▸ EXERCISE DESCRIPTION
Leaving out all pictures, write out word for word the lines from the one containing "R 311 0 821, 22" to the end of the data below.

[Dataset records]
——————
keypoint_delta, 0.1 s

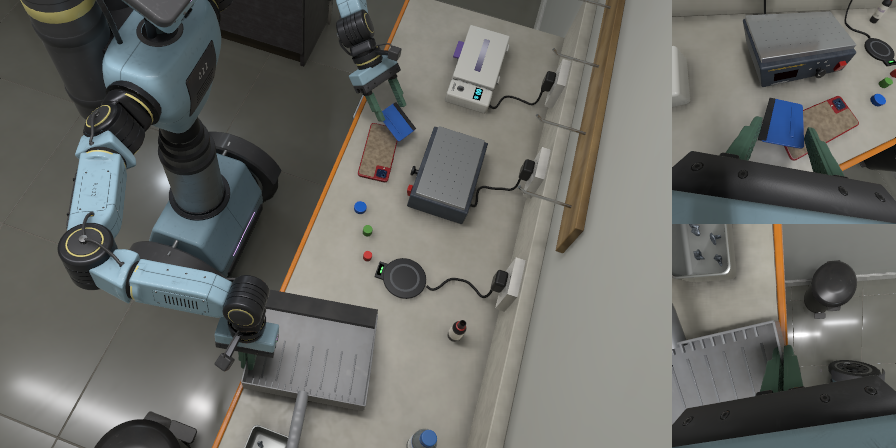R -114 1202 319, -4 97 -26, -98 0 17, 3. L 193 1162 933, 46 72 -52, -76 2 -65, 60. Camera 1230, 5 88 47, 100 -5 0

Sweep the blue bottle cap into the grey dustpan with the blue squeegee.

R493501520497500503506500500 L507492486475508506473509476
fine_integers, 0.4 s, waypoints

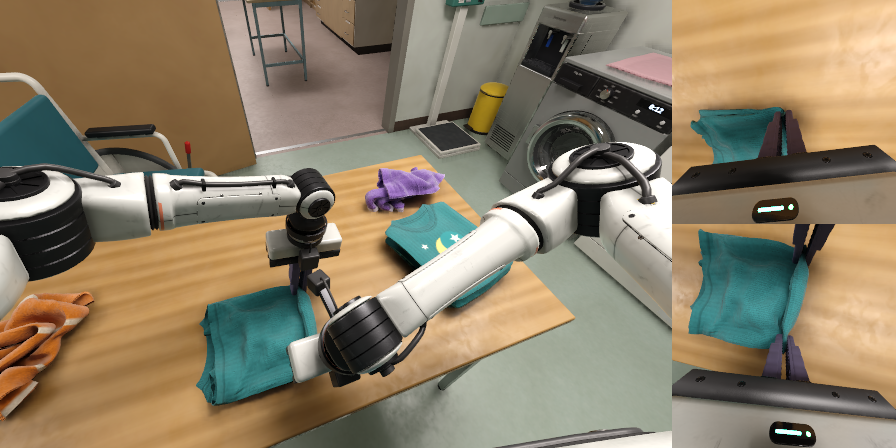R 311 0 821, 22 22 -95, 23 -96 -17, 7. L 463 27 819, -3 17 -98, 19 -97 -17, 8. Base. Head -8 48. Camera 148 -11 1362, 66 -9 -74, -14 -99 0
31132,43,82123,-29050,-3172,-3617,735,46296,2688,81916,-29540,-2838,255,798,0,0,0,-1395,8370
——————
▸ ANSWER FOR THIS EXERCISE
R 311 0 821, 22 22 -95, 23 -96 -17, 7. L 463 27 819, -3 17 -98, 19 -97 -17, 8. Base. Head -8 48. Camera 148 -11 1362, 66 -9 -74, -14 -99 0
31132,43,82123,-29050,-3172,-3617,735,46296,2688,81916,-29540,-2838,255,798,0,0,0,-1395,8370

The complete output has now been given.